Hat sich derjenige, der das Zitat gebraucht, nicht vom Inhalt des Zitats distanziert, so kann er im Übrigen für das Zitat wie für eine Eigenaussage haften.
B. Anspruchsvoraussetzungen
1. Tatsachenbehauptung
Liegt eine Tatsachenbehauptung vor, so hat der Betroffene immer dann einen Anspruch, wenn die Tatsachenbehauptung unwahr ist.
Ist die Tatsachenbehauptung wahr und wird dadurch der Intimbereich einer Person betroffen, so ist auch das Verbreiten einer wahren Tatsache in aller Regel unzulässig.
Auch unter wettbewerbsrechtlichen Gesichtspunkten kann das Verbreiten von wahren Tatsachenbehauptungen unzulässig sein.
Die Tatsachenbehauptung muss aufgestellt sein. Das Erfordernis des Aufstellens bedeutet nicht, dass die Behauptung als eigene aufgestellt sein muss. Es genügt bloßes verbreiten. Es genügt damit auch die Verbreitung von Äußerungen Dritter.
Der Anspruchsberechtigte muss betroffen und damit erkennbar sein.
Dabei kommt es darauf an, ob der Berechtigte selbst und indivuduell betroffen ist. Namentliche Erwähnung setzt das Merkmal der Betroffenheit nicht voraus. Es genügt, dass die Identität des Anspruchstellers sich für die sachlich interessierte Leserschaft ohne Weiteres ergibt oder aber zumindest ermitteln lässt.
2. Meinungsäußerung
Bei Meinungsäußerungen ist eine Interessenabwägung notwendig.

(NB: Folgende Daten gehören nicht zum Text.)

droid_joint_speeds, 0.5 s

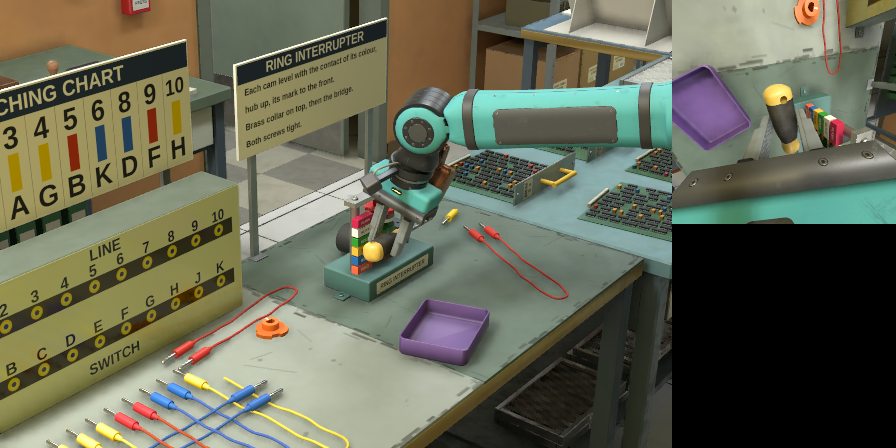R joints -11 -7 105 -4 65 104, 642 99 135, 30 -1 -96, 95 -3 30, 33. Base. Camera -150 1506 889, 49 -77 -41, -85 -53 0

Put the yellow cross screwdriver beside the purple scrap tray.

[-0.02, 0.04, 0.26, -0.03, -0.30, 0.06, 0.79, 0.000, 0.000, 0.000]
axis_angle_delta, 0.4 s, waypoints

2.1. Persönlichkeitsrecht oder Recht des Unternehmers am eingerichteten und ausgeübten Gewerbebetrieb
Das Persönlichkeitsrecht oder das Recht des Unternehmers an seinem eingerichteten und ausgeübten Gewerbebetrieb muss gegenüber dem Recht des Äußernden auf freie Meinungsäußerung und gegebenenfalls auch gegenüber der Presse- und Rundfunkfreiheit abgewogen werden.
2.2. Schmähkritik
Das Persönlichkeitsrecht überwiegt immer dann, wenn die Äußerung sich als so genannte Schmähkritik darstellt. Dies ist der Fall, wenn Sie – jenseits auch polemischer und überspitzter Kritik- ausschließlich in der Herabsetzung einer Person besteht. Es genügt aber nicht allein die Herabsetzung. Die Kritik muss bezogen und ausfallend sein, so dass die Auseinandersetzung der Person oder der Sache nicht mehr im Vordergrund steht, sondern lediglich die Diffamierung.
Die Schmähkritik ist von der Satire abzugrenzen.

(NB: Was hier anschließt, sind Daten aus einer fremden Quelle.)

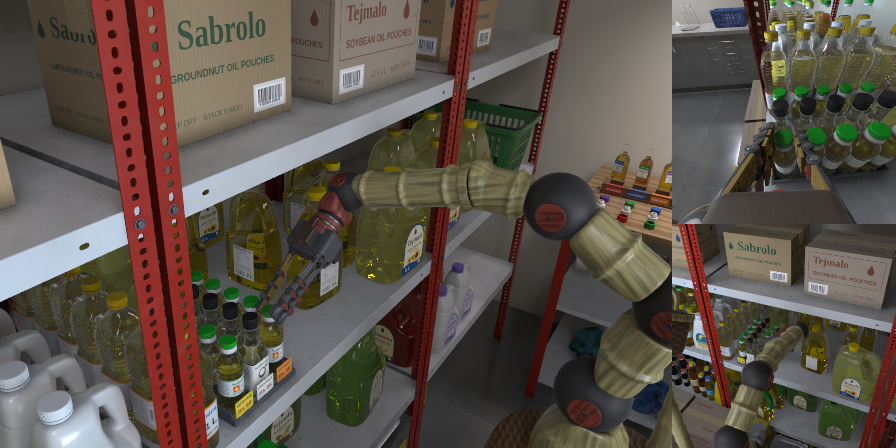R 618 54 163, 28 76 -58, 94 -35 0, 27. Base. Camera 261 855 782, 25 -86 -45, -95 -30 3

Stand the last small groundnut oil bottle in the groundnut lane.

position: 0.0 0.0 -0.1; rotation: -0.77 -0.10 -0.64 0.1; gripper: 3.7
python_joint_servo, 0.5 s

Unzulässigkeit der Satire kann sein, wenn sie etwas nicht Vorhandenes übertreibt oder überspitzt. Dabei gilt, dass derjenige, der sich im öffentlichen Leben bewegt, z.B. Politiker, mehr ertragen müssen, als derjenige, bei dem dies nicht der Fall ist.
2.3. Intimsphäre
Das Persönlichkeitsrecht überwiegt auch, wenn über die Intimsphäre einer Person berichtet wird.

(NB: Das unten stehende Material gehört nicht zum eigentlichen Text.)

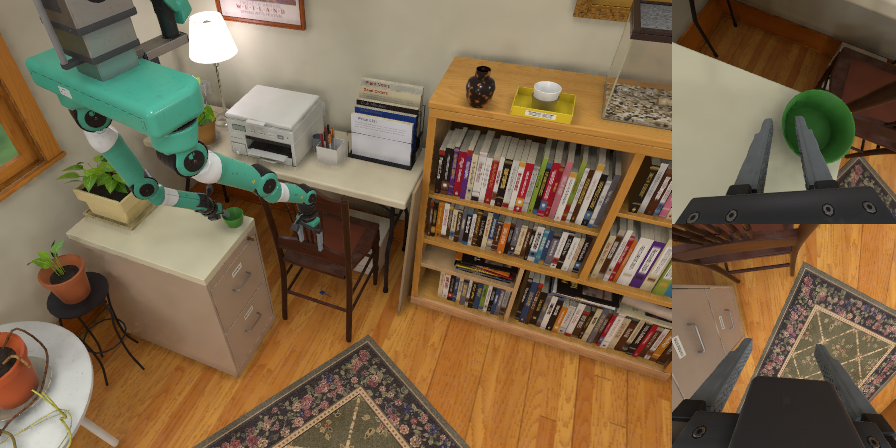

2.4. Meinungs-, Presse- und Rundfunkfreiheit
In den anderen Fällen überwiegt in der Regel die Meinungs-, Presse- und Rundfunkfreiheit.
C. Anspruchsgrundlagen
1. Gegendarstellungsanspruch
1.1. Voraussetzungen
1.2. Veröffentlichungsverlangen
Dies kann schriftlich oder mündlich erfolgen.
1.3. Gegendarstellung
Sie muss schriftlich erfolgen. Es darf nur mit Tatsachenbehauptungen auf Tatsachenbehauptungen in der Ausgangsberichterstattung erwidert werden.
1.4. Fristen
– Unverzüglichkeit der Zuleitung,
– Aktualitätsgrenze,
– Eilbedürftigkeit.
2. Unterlassungsanspruch
2.1 Voraussetzungen
Der Unterlassungsanspruch kann sich richten gegen
– Unwahre Tatsachenbehauptung,
– wahre aber sonst rechtsverletzende Tatsachenbehauptungen,
– Schmähkritik.
Der Unterlassungsanspruch ist verschuldensunabhängig.
Voraussetzung für den Unterlassungsanspruch ist ferner eine Wiederholungsgefahr oder das Vorliegen einer Erstbegehungsgefahr.
2.2. Anspruchsberechtigte und Anspruchsverpflichtete
Es gilt der weite im Betroffen der Begriff des Äußerungsrechts, dass sowohl das Recht für juristische als auch natürliche Personen beinhaltet, Ansprüche geltend zu machen.
Anspruchsverpflichtet ist derjenige der die Äußerung aufgestellt und/oder verbreitet hat.
2.3. Gerichtliche Durchsetzung
Der Unterlassungsanspruch wird sehr häufig im Eilverfahren geltend gemacht.
3. Der Widerrufs- und Richtigstellungsanspruch
Widerruf und Richtigstellung unterscheiden sich vom Gegendarstellungsanspruch dadurch, dass der Widerruf die Erklärung des Verlages bzw. des Medienunternehmens ist.
3.1. Voraussetzungen
Der Anspruch ist nur gegen unwahre Tatsachenbehauptungen möglich, nicht gegen Meinungsäußerungen.
3.2. Gerichtliche Durchsetzung des Anspruchs
Die Besonderheit des Richtigstellungsanspruchs und der gleichzeitige Nachteil für den Betroffenen liegt darin, dass die Richtigstellung nach allgemeiner Ansicht nur im Hauptsacheverfahren geltend gemacht werden kann.
4. Schadensersatzansprüche
4.1. Grundvoraussetzung
Es muss eine schuldhafte Rechtsverletzung vorliegen. Bei der Rechtsverletzung kommt es darauf an, ob das allgemeine Persönlichkeitsrecht des Betroffenen einer Berichterstattung verletzt worden ist. Die infrage kommenden Schuldformen sind Vorsatz und Fahrlässigkeit.
Die schuldhafte Rechtsverletzung muss kausal für einen Schaden sein. Zweifel an der Kausalität einer Berichterstattung für einen Schaden gehen zu Lasten des Geschädigten.
4.2. Anspruch auf Ersatz immaterieller Schäden
Voraussetzung:
– Vorliegen einer schweren Persönlichkeitsrechtsverletzung,
– Verschulden des handelnden Mediums,
– Bestehen eines unabwendbaren Bedürfnisses,
– keine Möglichkeit, anderweitig Ersatz zu verlangen.